We consider multilevel low rank (MLR) matrices, defined as a row and column permutation of a sum of matrices, each one a block diagonal refinement of the previous one, with all blocks low rank given in factored form. MLR matrices extend low rank matrices but share many of their properties, such as the total storage required and complexity of matrix-vector multiplication. We address three problems that arise in fitting a given matrix by an MLR matrix in the Frobenius norm. The first problem is factor fitting, where we adjust the factors of the MLR matrix. The second is rank allocation, where we choose the ranks of the blocks in each level, subject to the total rank having a given value, which preserves the total storage needed for the MLR matrix. The final problem is to choose the hierarchical partition of rows and columns, along with the ranks and factors. This paper is accompanied by an open source package that implements the proposed methods.

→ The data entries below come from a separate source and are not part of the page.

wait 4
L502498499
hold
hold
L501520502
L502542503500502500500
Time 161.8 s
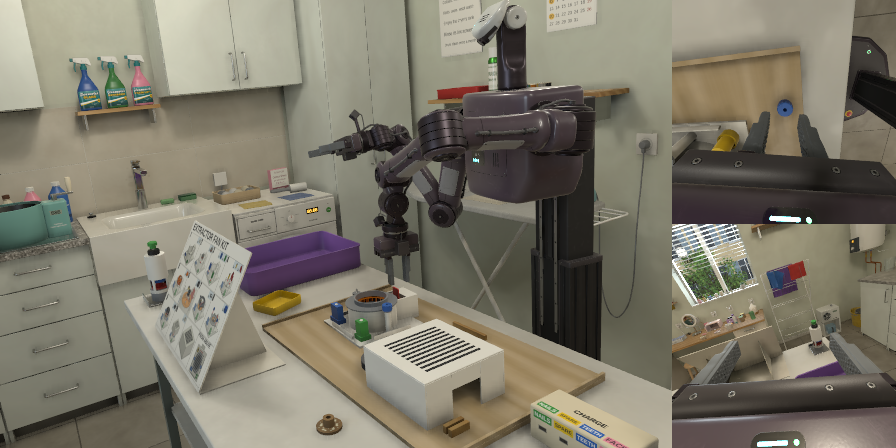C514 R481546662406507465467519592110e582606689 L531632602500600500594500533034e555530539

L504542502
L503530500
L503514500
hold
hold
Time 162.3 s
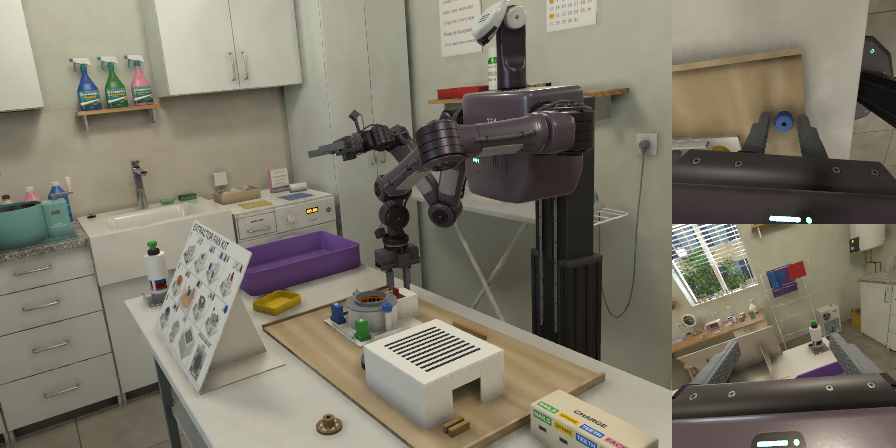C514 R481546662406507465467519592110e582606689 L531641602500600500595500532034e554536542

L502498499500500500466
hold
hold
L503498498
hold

翻译：我们考虑了多级低秩（MLR）矩阵，这类矩阵定义为行与列的排列后多个矩阵之和，其中每个矩阵都是前一个矩阵的分块对角精化，所有块均以分解形式给出且具有低秩性。MLR矩阵扩展了低秩矩阵的概念，同时保留了其许多特性，例如所需的总存储量以及矩阵-向量乘法的复杂度。本文解决了在Frobenius范数下用MLR矩阵拟合给定矩阵时出现的三个问题。第一个问题是因子拟合，即调整MLR矩阵的因子。第二个问题是秩分配，即在给定总秩数值的条件下选择每一级中各块的秩，该条件保持了MLR矩阵所需的总存储量。最后一个问题则需选择行与列的层次划分，同时确定相应的秩与因子。本文附有实现所提方法的开源软件包。